Finite-volume approximations of the detached equations and the system (9), (10) are the following:

$$\begin{array}{cc}{\left({\alpha }_k\right)}_{h,j}^{n+1}=& {\left({\alpha }_k\right)}_j^n-\frac{\Delta t^n}{\Delta x}\left[\frac{{\left(v_i\right)}_j^n\left(S_{j+1/2}^{+}{\left({\alpha }_k\right)}_j^n-S_{j+1/2}^{-}{\left({\alpha }_k\right)}_{j+1}^n\right)+S_{j+1/2}^{+}{S}_{j+1/2}^{-}\left({\left({\alpha }_k\right)}_{j+1}^n-{\left({\alpha }_k\right)}_j^n\right)}{S_{j+1/2}^{+}-S_{j+1/2}^{-}}-\right.\\ & \left.-\frac{{\left(v_i\right)}_j^n\left(S_{j-1/2}^{+}{\left({\alpha }_k\right)}_{j-1}^n-S_{j-1/2}^{-}{\left({\alpha }_k\right)}_j^n\right)+S_{j-1/2}^{+}{S}_{j-1/2}^{-}\left({\left({\alpha }_k\right)}_j^n-{\left({\alpha }_k\right)}_{j-1}^n\right)}{S_{j-1/2}^{+}-S_{j-1/2}^{-}}\right], k=1,2,\end{array}$$

(11)

$$u_{h,j}^{n+1}=u_j^n-\frac{\Delta t^n}{\Delta x}\left[{\mathbf{f}}_{j+1/2}\left(u_j^n,u_{j+1}^n\right)-{\mathbf{f}}_{j-1/2}\left(u_j^n,u_{j+1}^n\right)\right]+\mathbf{h}\left(u_j^n,\Delta {\left({\alpha }_{air}\right)}_x,\Delta \left({\alpha }_{steel}\right)\right).$$

(12)

The numerical flux f_j+1/2 in (12) is calculated using the HLL scheme:

$${\mathbf{f}}_{j+1/2}\left(u_j^n,u_{j+1}^n\right)=\frac{S_{j+1/2}^{+}\mathbf{f}\left({\mathbf{u}}_j^n\right)-S_{j+1/2}^{-}\mathbf{f}\left({\mathbf{u}}_{j+1}^n\right)+S_{j+1/2}^{+}{S}_{j+1/2}^{-}\left({\mathbf{u}}_{j+1}^n-{\mathbf{u}}_j^n\right)}{S_{j+1/2}^{+}-S_{j+1/2}^{-}},$$

(13)

$$S_{j+1/2}^{+}=\underset{k=1,2,3}{\max }\left(0,{\left(v_k\right)}_j^n+{\left(c_k\right)}_j^n,{\left(v_k\right)}_{j+1}^n+{\left(c_k\right)}_{j+1}^n\right), S_{j+1/2}^{-}=\underset{k=1,2,3}{\min }\left(0,{\left(v_k\right)}_j^n-{\left(c_k\right)}_j^n,{\left(v_k\right)}_{j+1}^n-{\left(c_k\right)}_{j+1}^n\right),$$

(14)

where c is the speed of sound:

$$c_k=\sqrt{{\gamma }_k\frac{p_k+P_{0k}}{{\rho }_k}}, k=1,2,3.$$

(15)

Spatial derivatives of α_air and α_steel in the non-conservative term in (12) are approximated as:

$$\Delta {\left({\alpha }_k\right)}_x=\frac{1}{\Delta x}\left(\frac{S_{j+1/2}^{+}{\left({\alpha }_k\right)}_j^n-S_{j+1/2}^{-}{\left({\alpha }_k\right)}_{j+1}^n}{S_{j+1/2}^{+}-S_{j+1/2}^{-}}-\frac{S_{j-1/2}^{+}{\left({\alpha }_k\right)}_{j-1}^n-S_{j-1/2}^{-}{\left({\alpha }_k\right)}_j^n}{S_{j-1/2}^{+}-S_{j-1/2}^{-}}\right), k=1,2.$$

(16)

The latter approximation, consistent with the approximation of the divergent part of the system (9), (10) ensures the so-called “p-v” condition [26]. This condition claims that a multiphase system, uniform in velocity and pressure, should remain uniform through its evolution.

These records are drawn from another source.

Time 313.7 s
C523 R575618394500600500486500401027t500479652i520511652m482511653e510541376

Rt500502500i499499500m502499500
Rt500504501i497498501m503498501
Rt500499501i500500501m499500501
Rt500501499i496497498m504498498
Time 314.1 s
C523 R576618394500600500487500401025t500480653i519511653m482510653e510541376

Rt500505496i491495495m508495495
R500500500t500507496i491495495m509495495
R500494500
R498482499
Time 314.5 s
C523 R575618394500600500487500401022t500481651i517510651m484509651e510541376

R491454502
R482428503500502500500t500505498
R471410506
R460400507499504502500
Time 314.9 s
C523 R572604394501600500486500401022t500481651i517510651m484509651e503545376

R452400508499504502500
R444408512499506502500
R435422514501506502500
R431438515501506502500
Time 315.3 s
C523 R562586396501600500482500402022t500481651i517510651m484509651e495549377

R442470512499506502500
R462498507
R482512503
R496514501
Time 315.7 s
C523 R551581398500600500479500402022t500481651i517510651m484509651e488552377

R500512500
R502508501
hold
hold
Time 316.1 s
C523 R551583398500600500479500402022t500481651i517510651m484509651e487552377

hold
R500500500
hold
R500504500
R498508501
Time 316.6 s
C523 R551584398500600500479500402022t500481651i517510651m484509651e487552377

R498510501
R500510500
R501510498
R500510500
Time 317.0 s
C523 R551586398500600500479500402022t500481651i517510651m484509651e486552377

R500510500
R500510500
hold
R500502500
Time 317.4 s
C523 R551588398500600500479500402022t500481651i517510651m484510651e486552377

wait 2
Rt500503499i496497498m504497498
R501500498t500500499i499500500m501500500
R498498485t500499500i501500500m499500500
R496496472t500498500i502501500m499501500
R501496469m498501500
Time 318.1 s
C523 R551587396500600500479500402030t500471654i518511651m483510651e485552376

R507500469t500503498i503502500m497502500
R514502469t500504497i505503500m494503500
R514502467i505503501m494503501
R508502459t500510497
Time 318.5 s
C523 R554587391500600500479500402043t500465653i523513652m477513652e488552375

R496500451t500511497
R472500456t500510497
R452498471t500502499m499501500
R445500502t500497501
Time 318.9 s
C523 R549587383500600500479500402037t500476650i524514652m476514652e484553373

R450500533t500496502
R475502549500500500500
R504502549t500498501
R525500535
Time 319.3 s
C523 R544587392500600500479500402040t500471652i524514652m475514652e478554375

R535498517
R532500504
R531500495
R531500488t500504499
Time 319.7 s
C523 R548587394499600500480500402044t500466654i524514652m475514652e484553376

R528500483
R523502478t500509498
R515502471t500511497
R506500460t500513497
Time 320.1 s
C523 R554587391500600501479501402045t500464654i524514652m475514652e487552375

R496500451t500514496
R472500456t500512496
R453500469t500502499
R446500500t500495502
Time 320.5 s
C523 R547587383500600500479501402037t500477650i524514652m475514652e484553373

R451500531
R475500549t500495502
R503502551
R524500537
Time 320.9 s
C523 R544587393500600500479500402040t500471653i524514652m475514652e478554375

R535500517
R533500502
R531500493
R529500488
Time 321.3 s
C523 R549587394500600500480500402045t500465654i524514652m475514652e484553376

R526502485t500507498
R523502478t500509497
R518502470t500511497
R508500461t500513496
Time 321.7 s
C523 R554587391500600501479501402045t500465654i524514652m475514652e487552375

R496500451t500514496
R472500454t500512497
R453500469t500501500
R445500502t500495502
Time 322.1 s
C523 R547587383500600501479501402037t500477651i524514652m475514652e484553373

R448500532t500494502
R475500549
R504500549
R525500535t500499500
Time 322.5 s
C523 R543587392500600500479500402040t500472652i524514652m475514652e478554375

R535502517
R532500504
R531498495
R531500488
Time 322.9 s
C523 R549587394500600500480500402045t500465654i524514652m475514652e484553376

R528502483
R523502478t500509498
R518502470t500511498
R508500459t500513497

The time step is calculated dynamically from the condition:

$$\Delta t^n=\mathrm{CFL}\cdot {\min }_{k,j}\left(\frac{\Delta x}{\left|{\left(v_k\right)}_j^n\right|+{\left(c_k\right)}_j^n}\right),$$

(17)

where CFL is a coefficient between 0 and 1.

4.2.2. HLLC Method

To improve the quality of simulations, the HLLC method from [27,28] was extended for the three-fluid model. From the general point of view, the methods in [27,28] are less accurate than later developments [24,25,29] because they are actually a straightforward generalization of the common HLLC for the Euler equations (meanwhile, the approximation of non-conservative differential terms and equations for the volume fractions evolution are of great importance) and do not use the elements of the Riemann problem solution for the BN equations. However, the methods in [27,28] are much easier to implement and to extend to the three-fluid case.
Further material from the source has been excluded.